The cocky grin he gave her made her toes curl. “More than nine hundred years now.”
She had no doubt he was telling the truth. “And your family?”
“My mother is dead. My father is a weak shell of what he used to be, but I have half a dozen brothers and almost as many sisters who would kill me on sight. Or try to, anyway.” He rolled off her, stood, and held out his hand.
She took it tentatively and he helped her to stand. “At least your family didn’t abandon you like mine did.”
“Your parents still love you.”
Moreen snorted out a laugh. “Right. They wouldn’t even bail me out when I got arrested that last time.”
“Who do you think paid for your rehab?”
“The state.”
“Wrong.”
Her eyes widened. “What?”
“I searched the records. Paid for by Mr. and Mrs. Patrick McGee. More than five thousand dollars.”
Tears filled her eyes and she shook her head. “If that were true, they would have tried to contact me. It’s been almost ten years. Not once have they called me. Not on my birthday, not on Christmas. Nothing.”
“How do you know they’re not thinking the same thing? That if you wanted to be in touch with them, you would call or write? Didn’t you tell them you hated them, and that you never wanted to see them again?”
When she didn’t say anything he took a step closer to her. “Your problem, Moreen, is that you hate yourself. You hate what you’ve done, and you hate what your life has become. No one knows more about hating what they’ve done than I do. But I’m going to teach you how to overcome it, to love yourself again.”

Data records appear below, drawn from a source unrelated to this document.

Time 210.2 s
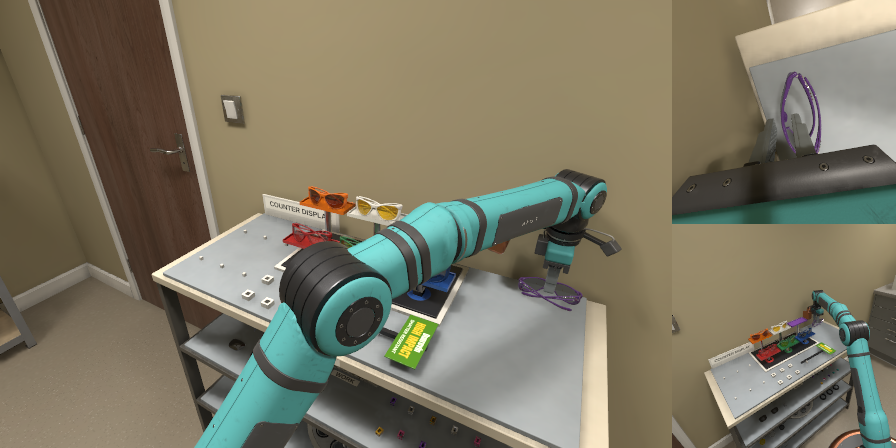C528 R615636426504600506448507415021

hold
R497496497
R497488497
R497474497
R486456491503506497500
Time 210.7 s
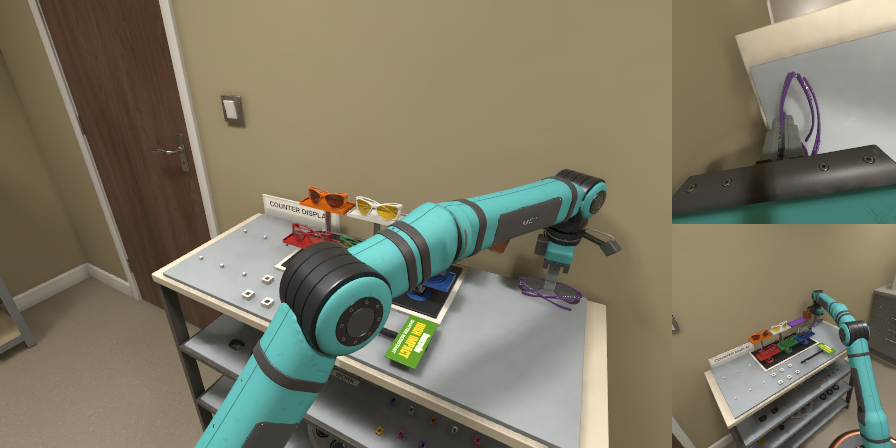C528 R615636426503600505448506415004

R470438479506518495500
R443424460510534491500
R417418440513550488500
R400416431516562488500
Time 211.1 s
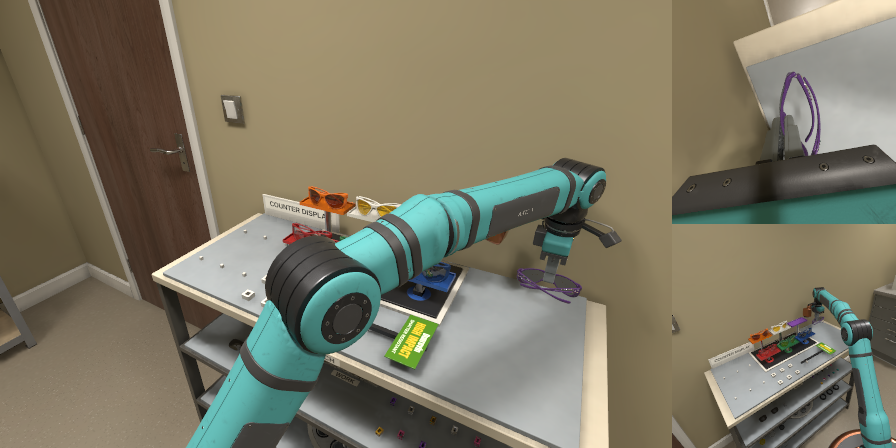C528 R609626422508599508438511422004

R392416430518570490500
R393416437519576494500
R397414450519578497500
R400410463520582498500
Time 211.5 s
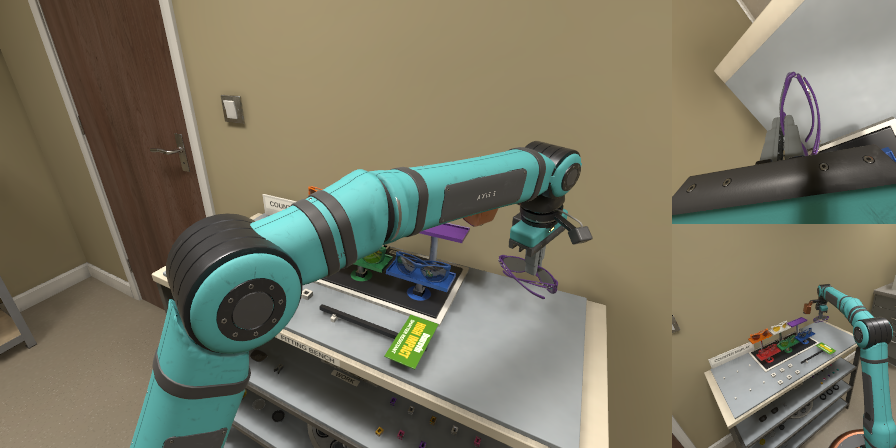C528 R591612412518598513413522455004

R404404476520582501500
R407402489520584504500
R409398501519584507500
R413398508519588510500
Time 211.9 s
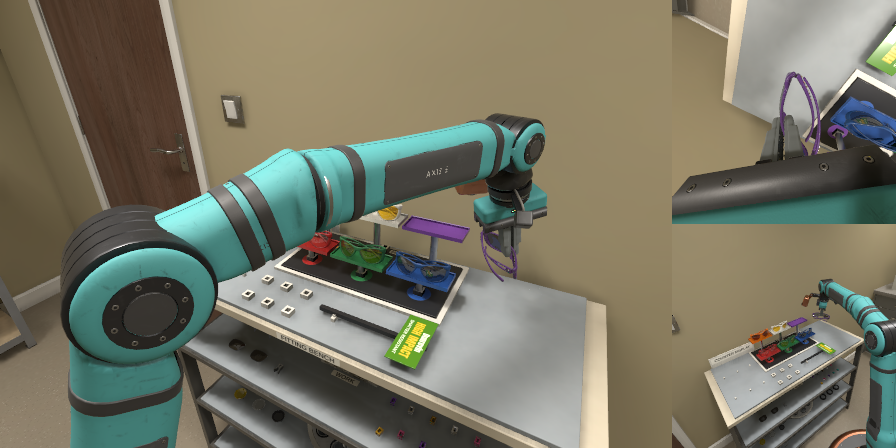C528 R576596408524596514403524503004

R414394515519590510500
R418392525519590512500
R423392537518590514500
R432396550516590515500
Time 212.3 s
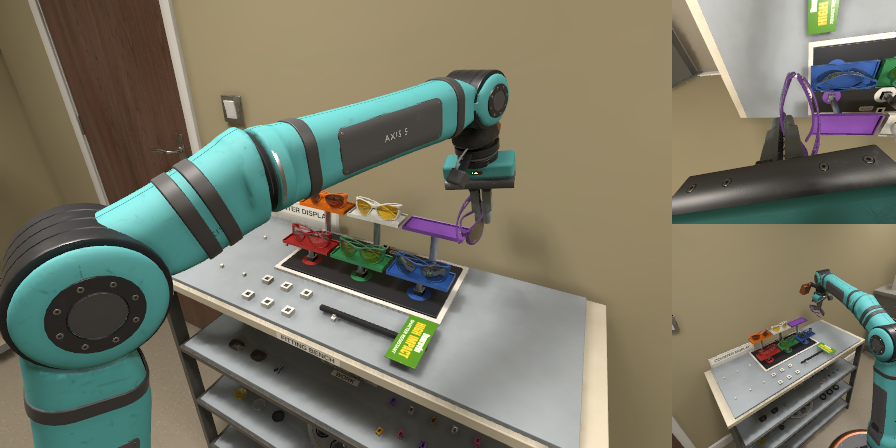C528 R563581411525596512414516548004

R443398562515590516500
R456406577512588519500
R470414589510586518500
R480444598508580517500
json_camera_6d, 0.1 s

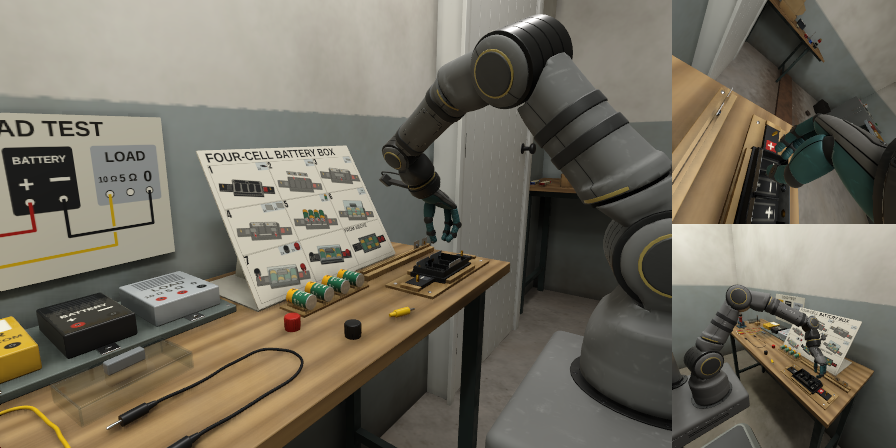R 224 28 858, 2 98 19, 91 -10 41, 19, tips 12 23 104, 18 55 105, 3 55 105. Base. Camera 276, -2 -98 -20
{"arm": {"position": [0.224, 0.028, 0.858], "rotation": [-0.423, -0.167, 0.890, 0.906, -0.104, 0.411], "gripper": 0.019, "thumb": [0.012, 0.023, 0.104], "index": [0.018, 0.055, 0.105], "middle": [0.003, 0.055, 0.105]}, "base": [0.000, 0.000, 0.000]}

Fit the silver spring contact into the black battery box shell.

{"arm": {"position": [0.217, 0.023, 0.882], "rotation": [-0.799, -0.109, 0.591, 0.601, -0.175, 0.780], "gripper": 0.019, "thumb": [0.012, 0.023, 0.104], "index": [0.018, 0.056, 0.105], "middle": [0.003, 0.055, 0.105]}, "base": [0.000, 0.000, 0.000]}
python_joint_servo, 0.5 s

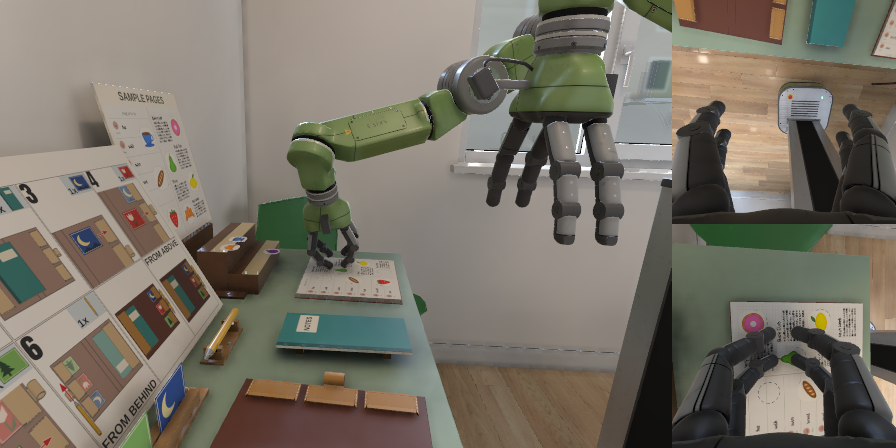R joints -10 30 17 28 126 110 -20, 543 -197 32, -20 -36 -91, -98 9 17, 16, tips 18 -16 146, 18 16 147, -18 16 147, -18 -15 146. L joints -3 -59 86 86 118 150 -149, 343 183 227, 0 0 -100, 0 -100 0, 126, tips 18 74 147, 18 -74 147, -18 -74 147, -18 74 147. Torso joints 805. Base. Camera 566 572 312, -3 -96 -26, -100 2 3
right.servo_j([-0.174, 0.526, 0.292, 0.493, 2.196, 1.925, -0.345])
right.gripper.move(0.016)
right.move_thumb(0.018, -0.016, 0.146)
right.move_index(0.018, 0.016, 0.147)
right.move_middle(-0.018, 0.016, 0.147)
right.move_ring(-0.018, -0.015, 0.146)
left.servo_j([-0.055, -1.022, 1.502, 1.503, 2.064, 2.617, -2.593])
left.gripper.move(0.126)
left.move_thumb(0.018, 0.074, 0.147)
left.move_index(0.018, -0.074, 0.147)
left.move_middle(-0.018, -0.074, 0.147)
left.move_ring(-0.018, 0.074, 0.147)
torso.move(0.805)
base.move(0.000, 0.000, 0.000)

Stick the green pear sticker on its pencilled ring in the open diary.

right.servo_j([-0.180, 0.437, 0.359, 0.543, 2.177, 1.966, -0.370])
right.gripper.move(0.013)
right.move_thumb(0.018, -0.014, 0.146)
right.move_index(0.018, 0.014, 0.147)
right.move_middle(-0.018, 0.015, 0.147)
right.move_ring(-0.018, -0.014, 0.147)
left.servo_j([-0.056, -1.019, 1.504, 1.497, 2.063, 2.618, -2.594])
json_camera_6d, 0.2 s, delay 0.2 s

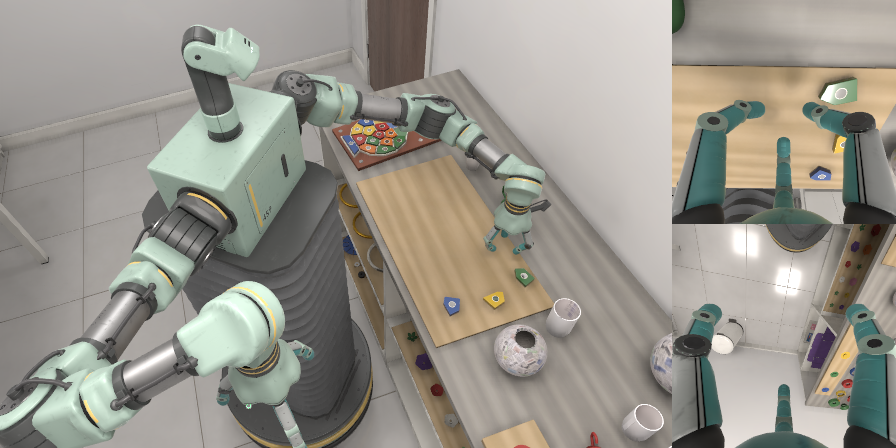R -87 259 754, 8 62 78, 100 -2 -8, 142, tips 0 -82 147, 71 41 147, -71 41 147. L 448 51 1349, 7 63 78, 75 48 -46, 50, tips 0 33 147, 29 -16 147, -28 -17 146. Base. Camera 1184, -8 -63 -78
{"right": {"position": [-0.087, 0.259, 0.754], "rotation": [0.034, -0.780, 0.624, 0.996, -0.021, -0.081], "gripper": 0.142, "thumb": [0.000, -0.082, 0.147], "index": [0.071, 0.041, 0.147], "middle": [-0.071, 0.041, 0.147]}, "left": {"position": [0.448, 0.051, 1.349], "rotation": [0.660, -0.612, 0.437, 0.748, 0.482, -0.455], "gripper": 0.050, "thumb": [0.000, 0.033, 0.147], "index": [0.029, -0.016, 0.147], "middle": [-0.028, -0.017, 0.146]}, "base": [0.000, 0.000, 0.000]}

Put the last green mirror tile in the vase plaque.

“Like I said, it’ll never happen. You should just give up now, and let me go back to the way I was.”
His grin seemed wickeder than before, if that were possible. “I give up on nothing. You’ll learn that very quickly.” He pulled her into his chest, his hands cupping her buttocks, grinding her pelvis into his erection.
Her guess had been right on the mark. He was very well formed.
“We’ll have great fun together. Every time you learn something, I’m going to fulfill a fantasy for you.”
Moreen groaned. It felt wonderful to be in his arms, to have him hold her close. She started to melt into him, and then reality set in. Who was she kidding? She wasn’t going to learn anything. She tried to push away, but he held her close, snaking his hand between their bodies and into khaki pants she wore for her job—her former job—at the coffee bar.
His hands found her clit, circling it lightly until she thrust her hips in response.
“That’s it. Just a little taste of the pleasures ahead.” He pinched her clit and she came, the pain turning to sweet pleasure as she writhed under his touch. “You’ll learn that not all pain is bad. For the next thirty days you’ll learn to obey me, and you’ll learn to honor and love yourself for who you are.”
She was clasping his shirt now, her breath coming in heavy pants as her orgasm slowly faded away. “And if I don’t?”
His laugh was wicked. She lifted her gaze to him as if some unseen force had hold of her chin and lifted it. “You will. And if you don’t, well let’s just say punishments aren’t merely for errant children.”